A quick grep suggests that the most affected users workers will be
people building new VMs for toolforge, CI, and Quarry. I'm not feeling
at all bad about asking those folks to edit their puppet classes but I
am feeling kind of bad about adding a manual per-VM horizon step;
perhaps someday we'll have instrumentation for that.
I welcome your thoughts about both the wording of this email and the
overall plan that it implies. Thanks!
-A
====
With Cinder storage[0] now available and well-tested on cloud-vps, it's
time to move forward to widespread adoption. As of today, use of lvm
(e.g. via role::labs::lvm::srv) is deprecated in favor of cinder volumes
for all local storage outside of the initial 20GB allocated for for
standard OS functions.
In support of this move we'll be making several technical changes to our
infrastructure over the coming days and weeks:
- Default per-project cinder usage quotas will be increased from 10GB to
80GB
- Instance flavors with variable disk sizes will be removed.
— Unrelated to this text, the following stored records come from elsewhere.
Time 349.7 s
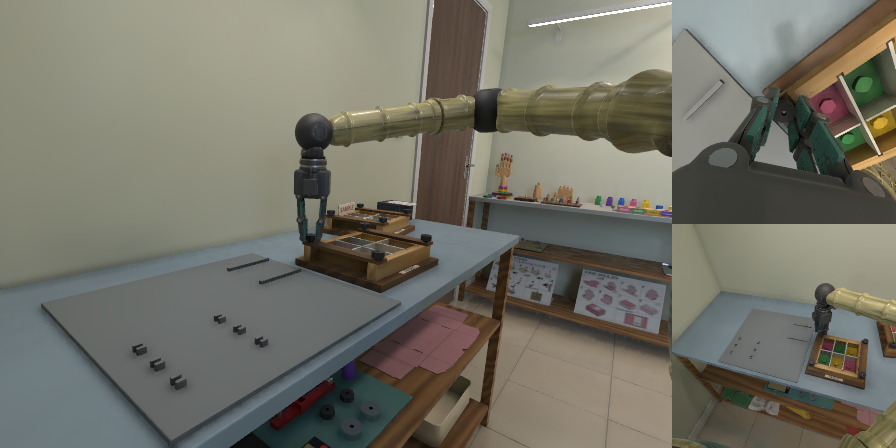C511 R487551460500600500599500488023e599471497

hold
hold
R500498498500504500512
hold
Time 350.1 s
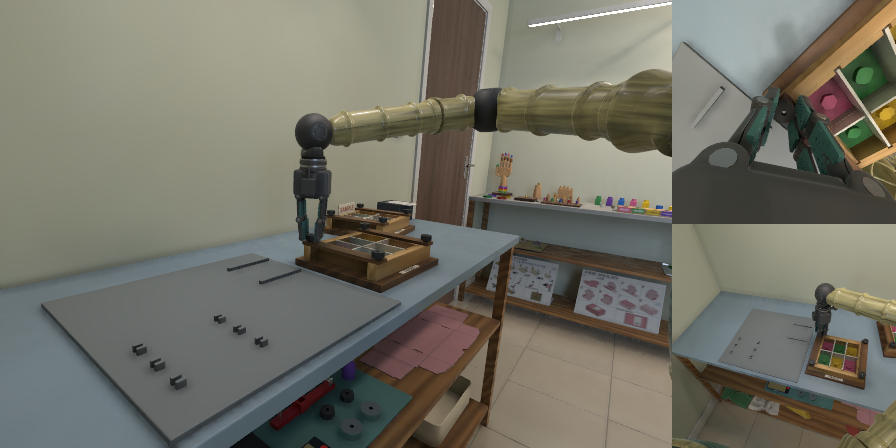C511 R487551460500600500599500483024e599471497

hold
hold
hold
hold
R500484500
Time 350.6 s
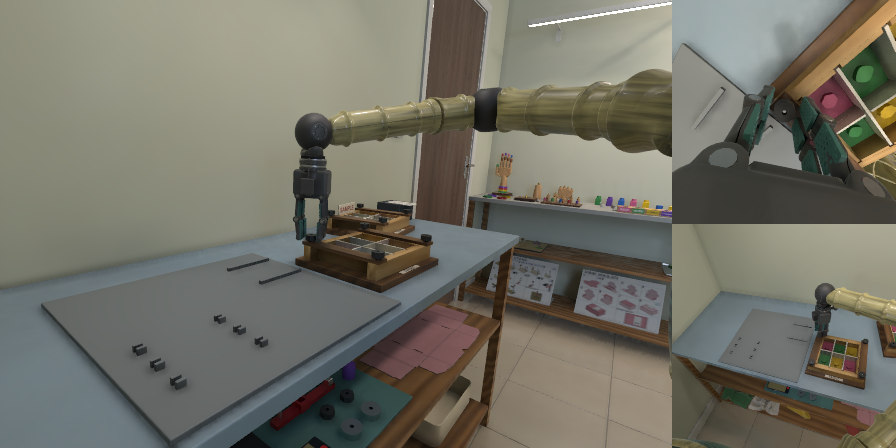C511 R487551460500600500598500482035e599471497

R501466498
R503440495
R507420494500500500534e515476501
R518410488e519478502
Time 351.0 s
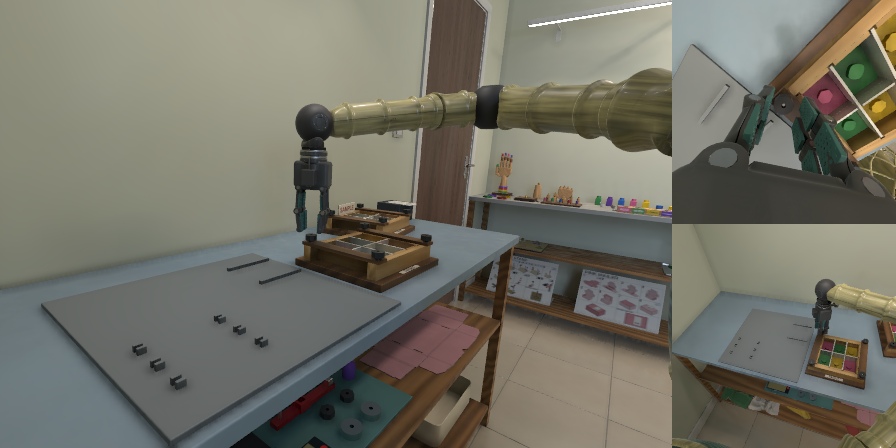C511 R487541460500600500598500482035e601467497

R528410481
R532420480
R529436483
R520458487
Going
forward all flavors will have a default local storage size of 20GB
regardless of associated cores or RAM.
- The old lvm puppet roles will continue to function as before on legacy
VMs. On new VMs this role will detect the lack of available space for
partitioning and report failures[1].
- Instance resizing will be enabled in the Horizon UI. This will allow
you to adjust the allocated cores and RAM allocated to a given VM
without rebuilding.
Manual setup of Cinder volumes is documented here:
https://wikitech.wikimedia.org/wiki/Help:Adding_Disk_Space_to_Cloud_VPS_ins…
If your workflow involves puppet roles that depend on labs_lvm, you will
need to alter both your puppet code and your manual processes. I've
provided some helper roles to assist. The simplest[2] is the new
'role::labs::cindermount::srv' which in most cases can be used as a
drop-in replacement for role::labs::lvm::srv: once a cinder volume is
attached to a VM that role will detect, format, and mount it as /srv.
The base class cinderutils::ensure[3] can be reused for other variations
on this theme. Please don't hesitate to contact me or other WMCS staff
for assistance with puppet patches!
In some cases the default quota of 80GB will be insufficient for a full
migration to cinder from the old flavor model, especially if you have
made use of the old 'large' or 'xlarge' sizes. When it comes time to to
rebuild these larger VMs, please open a quota request ticket and detail
what VMs (of what flavors) will be deleted and we will try to be quick
and generous with quota expansions to assist in migration.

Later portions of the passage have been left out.